Читать книгу Mustard Seeds - Melissa Levi - Страница 25
ОглавлениеRotten Fruit
Death and life are in the power of the tongue: and they that love it shall eat the fruit thereof.
Proverbs 18:21
I was in the grocery store after work one day. There is always something we need. I really dislike going to the store after work. It is always crowded and they never have enough people on the cash registers.
As I perused the cereal aisle with my daughter, saying no to every overpriced, sugar coated, gaily colored box of pre-diabetic breakfast offerings, I saw a woman that I had known for more than twenty years. Twenty five years ago, we spent plenty of time together. She had witnessed and encouraged me through some of my lowest moments. When I saw her, I ducked down another aisle. I found myself creeping down the infant section, hoping she would get far enough ahead that I could get out of the store without being spotted.
It was not to be. I had not gotten past her radar. I resigned myself; I was going to have to speak with her.
As she plunged headlong into filling me in on all of her woes, I found myself growing more and more uneasy. My daughter stood next to me and switched glances between me and her. She had been fired, had to file bankruptcy, could not find another job, had run up massive credit card debit and in all of it she never once assumed responsibility for any part of it. She was being ganged up on by the world. The county were against her, the school had wronged her son, her employer cheated her and on and on she went. I politely nodded and expressed my sympathy concerning her difficulties. She moved on to complaining about her ex-husband and what she had gone through with him eighteen years ago when he was out of work. She bounced from present to past troubles for at least twenty minutes.
I realized as I listened to her that not only had her life of drama continued just as it had been twenty five years ago, moreover she had not changed anything about herself. Her hair was the same length and color it had always been. She was dressed as I had always seen her in jeans and a T-shirt.
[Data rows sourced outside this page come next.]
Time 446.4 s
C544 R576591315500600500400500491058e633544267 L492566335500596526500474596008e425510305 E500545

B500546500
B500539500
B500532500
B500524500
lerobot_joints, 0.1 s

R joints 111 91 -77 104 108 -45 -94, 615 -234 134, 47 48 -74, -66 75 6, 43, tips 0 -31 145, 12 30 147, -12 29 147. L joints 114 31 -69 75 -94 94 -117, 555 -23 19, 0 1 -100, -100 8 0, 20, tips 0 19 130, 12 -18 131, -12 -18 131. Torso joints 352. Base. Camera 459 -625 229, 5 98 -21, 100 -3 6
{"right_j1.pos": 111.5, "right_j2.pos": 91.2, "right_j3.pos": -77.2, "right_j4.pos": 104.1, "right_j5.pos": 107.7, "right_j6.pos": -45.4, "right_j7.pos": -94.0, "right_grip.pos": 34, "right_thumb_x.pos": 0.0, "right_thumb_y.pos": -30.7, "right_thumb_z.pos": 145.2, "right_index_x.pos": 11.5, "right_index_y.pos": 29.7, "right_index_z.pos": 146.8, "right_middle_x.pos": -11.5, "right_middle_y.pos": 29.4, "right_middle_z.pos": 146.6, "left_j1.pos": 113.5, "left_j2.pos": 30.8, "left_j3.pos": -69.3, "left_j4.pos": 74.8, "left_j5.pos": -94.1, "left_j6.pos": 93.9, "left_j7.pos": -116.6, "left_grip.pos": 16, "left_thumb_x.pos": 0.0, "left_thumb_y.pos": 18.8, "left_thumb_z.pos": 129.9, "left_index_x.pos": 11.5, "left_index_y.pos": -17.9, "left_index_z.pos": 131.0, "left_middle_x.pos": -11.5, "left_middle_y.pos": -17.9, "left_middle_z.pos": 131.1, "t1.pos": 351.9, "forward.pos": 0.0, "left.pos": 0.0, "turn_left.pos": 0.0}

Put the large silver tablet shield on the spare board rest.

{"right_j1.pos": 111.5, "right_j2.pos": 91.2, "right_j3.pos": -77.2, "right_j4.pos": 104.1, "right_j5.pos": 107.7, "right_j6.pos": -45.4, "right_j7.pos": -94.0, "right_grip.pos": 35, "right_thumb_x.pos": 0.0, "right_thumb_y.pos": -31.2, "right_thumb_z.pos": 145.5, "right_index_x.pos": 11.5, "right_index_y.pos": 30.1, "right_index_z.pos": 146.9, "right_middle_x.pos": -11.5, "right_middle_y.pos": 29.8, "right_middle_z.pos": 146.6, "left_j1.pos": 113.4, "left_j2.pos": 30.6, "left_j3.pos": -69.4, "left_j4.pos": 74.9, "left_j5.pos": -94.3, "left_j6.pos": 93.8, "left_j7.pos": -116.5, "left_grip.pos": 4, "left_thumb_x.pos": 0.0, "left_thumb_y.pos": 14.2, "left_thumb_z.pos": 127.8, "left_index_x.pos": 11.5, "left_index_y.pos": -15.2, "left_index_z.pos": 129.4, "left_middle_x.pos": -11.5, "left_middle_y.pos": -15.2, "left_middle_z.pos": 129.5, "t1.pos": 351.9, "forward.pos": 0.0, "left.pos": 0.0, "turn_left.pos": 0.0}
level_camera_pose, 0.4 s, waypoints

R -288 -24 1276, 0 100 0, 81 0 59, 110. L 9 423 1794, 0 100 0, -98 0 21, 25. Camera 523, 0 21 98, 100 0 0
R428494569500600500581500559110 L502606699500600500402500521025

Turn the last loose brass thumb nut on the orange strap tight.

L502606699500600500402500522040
Even her eye shadow was the same. It was as if nothing had changed for her.
Throughout the evening the thought rolled around in my brain; why had she chosen to stay stagnant?
I think it started with her not letting go of the past. It seemed that for the past twenty five years, this woman had been riding a loop of drama, assuming the role of victim and shunning all responsibilities. She spewed negativity.
It was her words that kept her riding the loop. Nothing out of her mouth was positive. She seemed to ooze the negative.
I am guilty of this at times as well. Sometimes my words are laced with toxicity. I allow myself to speak defeat rather than victory. In order to stop speaking death you have to adjust your way of thinking. Everything begins with the way we think. Our attitude is the difference between defeat and victory and sometimes it can mean the difference to those around us. If our speech is negative and defeatist then that is what we emit to those around us. Family and friends will begin to adopt our speech, and that in turn will infect their attitude. A bad attitude is like rotten fruit it infects the good.
When I spent a lot of time around this woman my speech and then my attitude was poisoned. It took a while to rid myself of her way of thinking and reacting. She saw everything as a problem, not an opportunity. She believed that everything that had happened to her was uncontrollable circumstance rather the consequences of the choices she had made.
Whereas it is true that there are circumstances that are out of control how we choose to face them is wholly ours. Your attitude in any situation is the key to whether you have victory or defeat. As believers, our attitude and our speech should reflect our trust in God.
I encourage you to examine your words. Your words have the power to spread life and death, not just to you, but to those around you.
Proverbs 18:21 says that we will shall eat the fruit thereof. I’d rather eat the sweet and skip the bitter.